‘In medicine, it is called a para-logic ultra-inhibition.’
An unhappily married woman is having an affair with her husband’s twin brother. Then a face from her past shows up with blackmail on his mind. Rather than pay up, the lovers decide to turn the situation to their advantage…
Serviceable, but ultimately fairly absurd, Giallo thriller from director Javier Seto who co-wrote the screenplay, and also has a partial credit for the original story. Initially, it’s an intriguing setup with many possibilities, but the finished film resembles nothing so much an extended television episode crafted for a suspense/mystery anthology show. Perhaps it would have been better presented in that format and length.
Young wife Denise (Teresa Gimpera) has a problem. She’s tired of small-town life with successful, but dull, businessman John (Larry Ward) and longs for glamour, excitement and the bright lights of Paris. An affair with John’s twin brother, Peter (Ward, again) isn’t really helping too much and the two long to be free of John’s control. Their plotting has come to little, however, until opportunity knocks in the form of Gert Muller (Giacomo Rossi Stuart). He’s an old flame from Gimpera’s murky past and demands money to keep quiet about what he knows. So, our two lovebirds put a long considered plan into action, taking advantage of both Peter’s job as a druggist working for John and the latter’s epileptic condition.
Inducing a seizure and keeping John under wraps for a couple of days, allows Peter to impersonate his brother. In that guise, he sleeps with his own occasional girlfriend Annie (Silvana Venturelli), and rendezvous with Rossi Stuart at the money drop as if by accident. Afterwards, he and Gimpera use a mixture of drugs, electro-shock therapy and re-enactments to convince John that it was he who did these things. Later on, when he comes out of his stupor, he comes to believe he has killed Rossi Stuart, and the scene is set for a long-term committal to an institution for the insane, leaving Peter to step into his brother’s financial shoes.
Yes, the premise is a little hard to swallow.

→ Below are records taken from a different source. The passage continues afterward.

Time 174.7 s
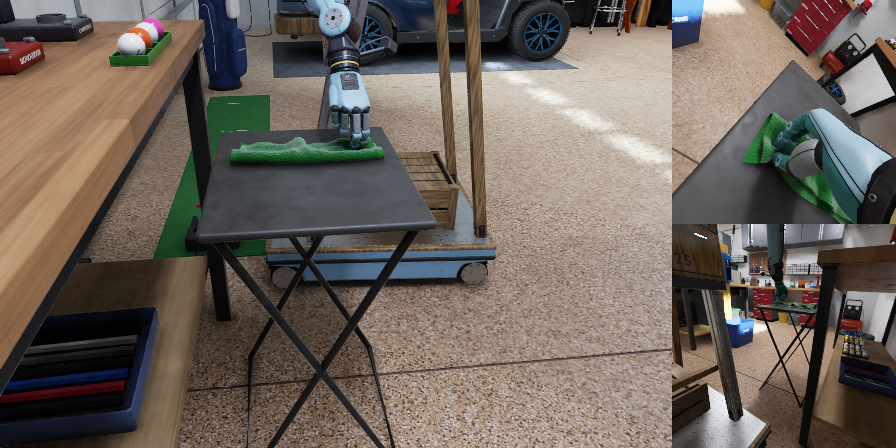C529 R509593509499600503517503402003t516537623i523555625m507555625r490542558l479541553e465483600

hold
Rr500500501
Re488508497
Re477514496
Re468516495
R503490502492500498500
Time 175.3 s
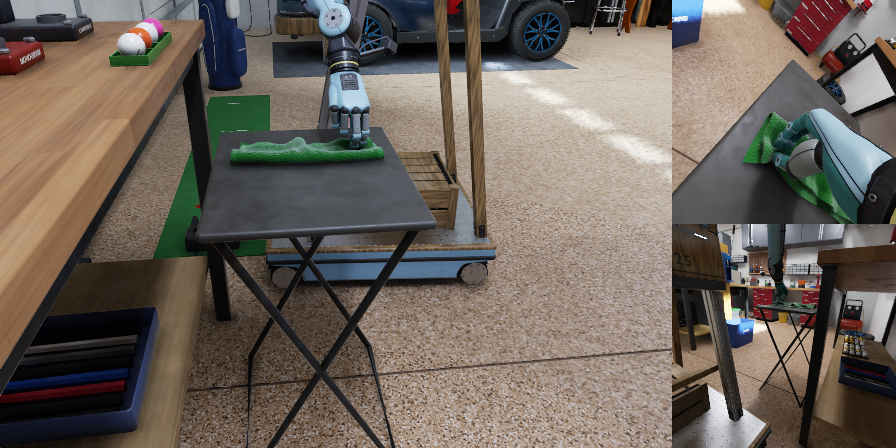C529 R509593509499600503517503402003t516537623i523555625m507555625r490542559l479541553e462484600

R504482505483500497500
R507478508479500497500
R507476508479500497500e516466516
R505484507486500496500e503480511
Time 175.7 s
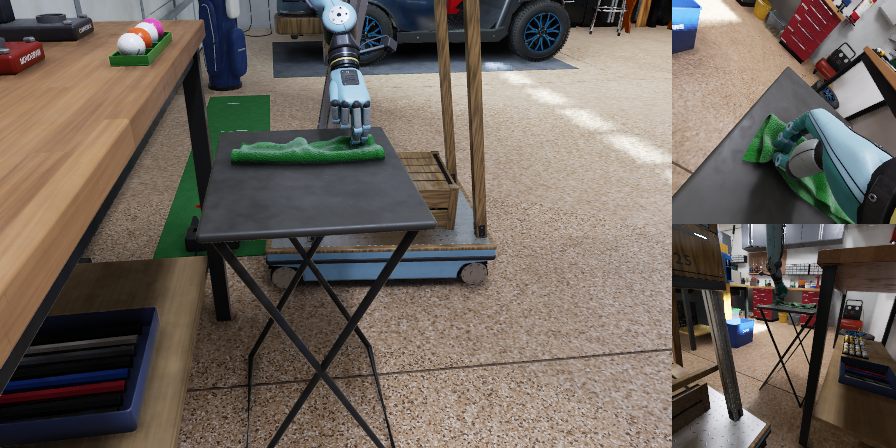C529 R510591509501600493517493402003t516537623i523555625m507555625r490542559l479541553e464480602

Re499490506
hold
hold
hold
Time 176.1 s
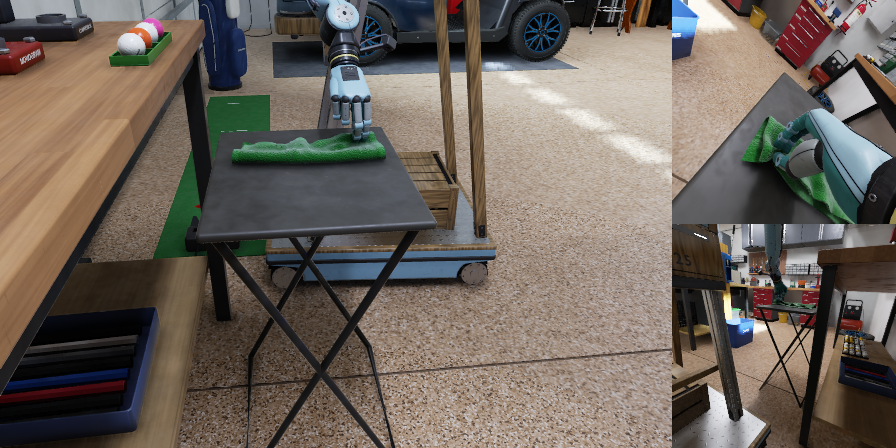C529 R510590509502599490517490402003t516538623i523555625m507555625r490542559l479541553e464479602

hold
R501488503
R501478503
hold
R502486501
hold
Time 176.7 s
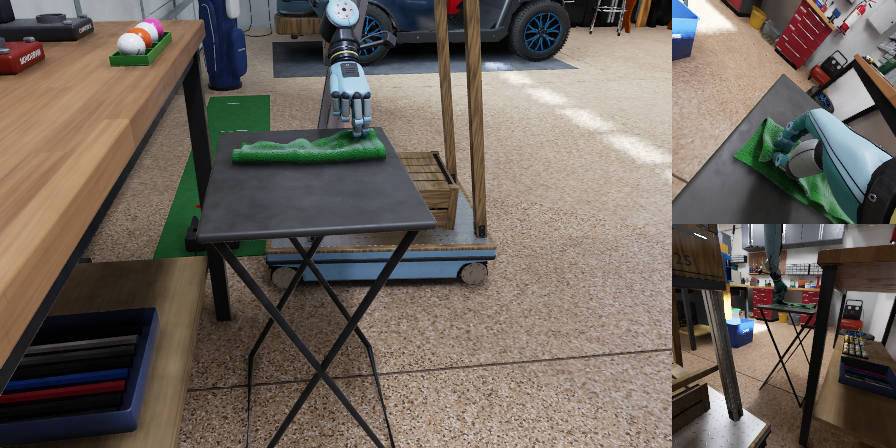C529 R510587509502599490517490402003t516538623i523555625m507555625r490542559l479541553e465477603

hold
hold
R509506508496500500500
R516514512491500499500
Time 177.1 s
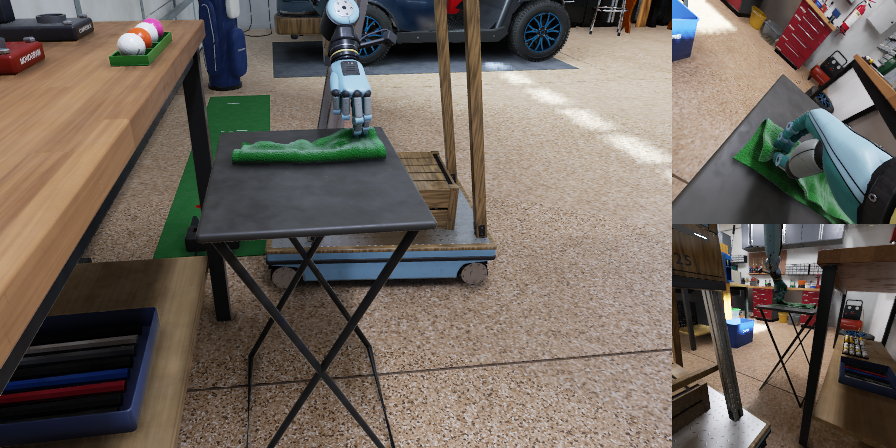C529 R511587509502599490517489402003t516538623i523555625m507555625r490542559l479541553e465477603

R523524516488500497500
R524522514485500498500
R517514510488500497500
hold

Apparently, Peter is au fait with brainwashing techniques because he saw them practised in Vietnam, but that does seem a little too pat as we’re given no further information on his experiences. Also, the final act finds credibility taking a powder as the story lurches across the thin line between the implausible and the unbelievable. The tight focus on the lead characters also gives events a very small-scale feel; sure, a couple of doctors are consulted, and the police hang around a bit, but they hardly get much of a look-in. On the bright side, Gimpera does make an excellent, cold as ice femme fatale, although Ward is merely adequate in his dual role.

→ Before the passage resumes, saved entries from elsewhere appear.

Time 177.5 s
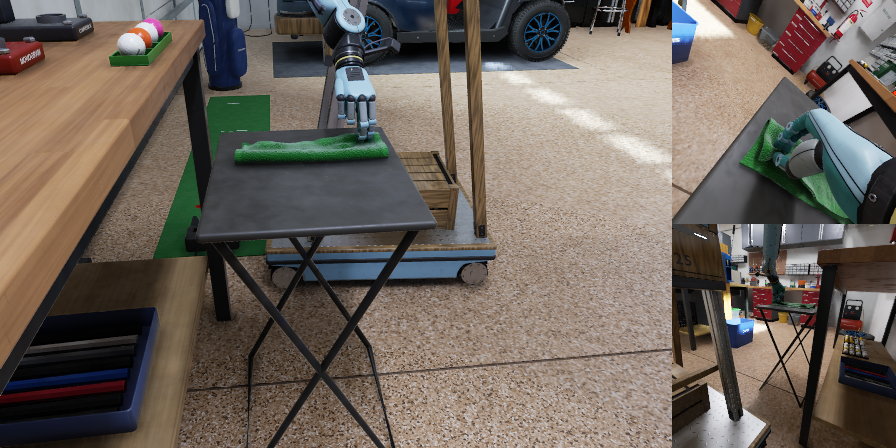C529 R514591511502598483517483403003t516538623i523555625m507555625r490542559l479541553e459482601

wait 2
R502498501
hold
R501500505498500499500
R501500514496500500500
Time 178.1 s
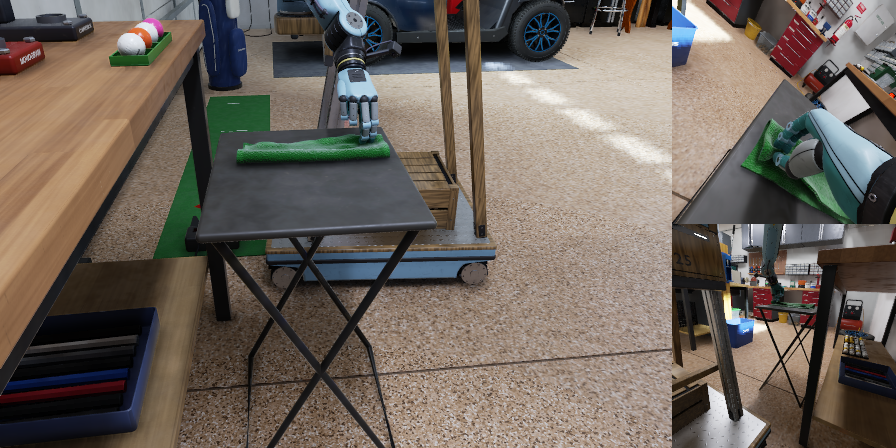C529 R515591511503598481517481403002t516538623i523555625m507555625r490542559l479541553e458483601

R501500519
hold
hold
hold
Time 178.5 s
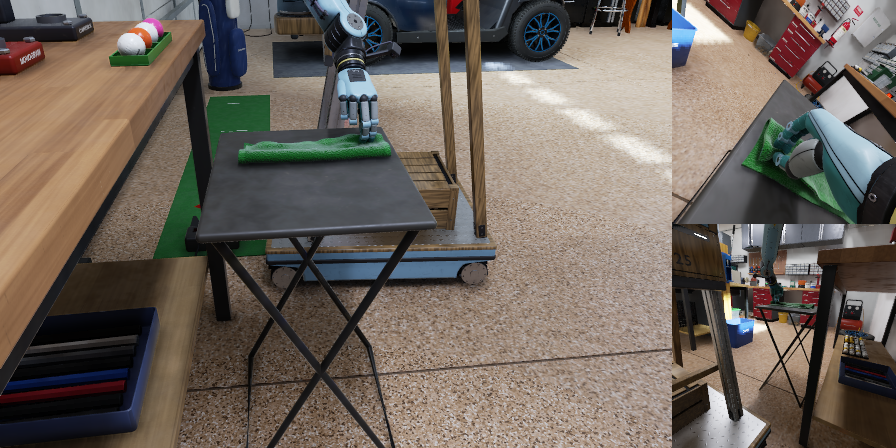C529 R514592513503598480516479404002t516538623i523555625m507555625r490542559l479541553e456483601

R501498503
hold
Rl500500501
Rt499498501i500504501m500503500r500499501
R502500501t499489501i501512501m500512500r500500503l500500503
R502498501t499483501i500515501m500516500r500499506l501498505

Ward was an American actor who worked mostly in TV; initially in Westerns, including playing the lead on short-lived 1960s series The Dakotas’. As the decade progressed, he diversified, appearing on shows such as ‘Lost In Space’, ‘I-Spy’, ‘The Fugitive ‘, ‘The Outer Limits’, ‘The Time Tunnel’, ‘The Invaders’ and many more. In the late 1960s, he picked up a few roles in Italian films, mostly Westerns, before moving back into US TV in the 1970s. He also wrote and starred in poorly-regarded Pilipino horror ‘The Deathhead Virgin’ (1974). Gimpera was still active in 2016 after a long history of credits ranging from Jess Franco’s feeble Eurospy ‘Larry, the Inscrutable’ (1967) to a lead role in Victor Erice’s acclaimed arthouse picture ‘The Spirit of The Beehive’ (1973), a film which Guillermo Del Toro has acknowledged as a major influence on his work.
Rossi Stuart’s time on the big screen began with biblical epics, sword and sandal films and Westerns before he appeared opposite Vincent Price in ‘The Last Man On Earth’ (1964). Work with horror maestro Mario Bava followed in ‘Knives of the Avenger’ (1966) and ‘Kill, Baby… Kill’ (1966) before Eurospy ‘The Big Blackout’ (1966), and a couple of appearances as heroic Commander Rod Jackson in space operas directed by Antonio Margheriti. The next decade brought a number of other Giallo outings, including ‘The Weekend Murders’ (1970) and ‘The Crimes of the Black Cat’ (1972). However, by the end of the decade, he had been demoted to material such as Alfonso Brescia’s dire ‘Star Wars’ (1977) rip-off ‘War of the Robots’ (1977). He remained active until the late 1980s and died in 1994.
A middling Giallo thriller that provides an acceptable level of entertainment but requires some serious suspension of disbelief in the final stages. And as for what a couple of the film’s English titles are supposed to mean…well, your guess is as good as mine.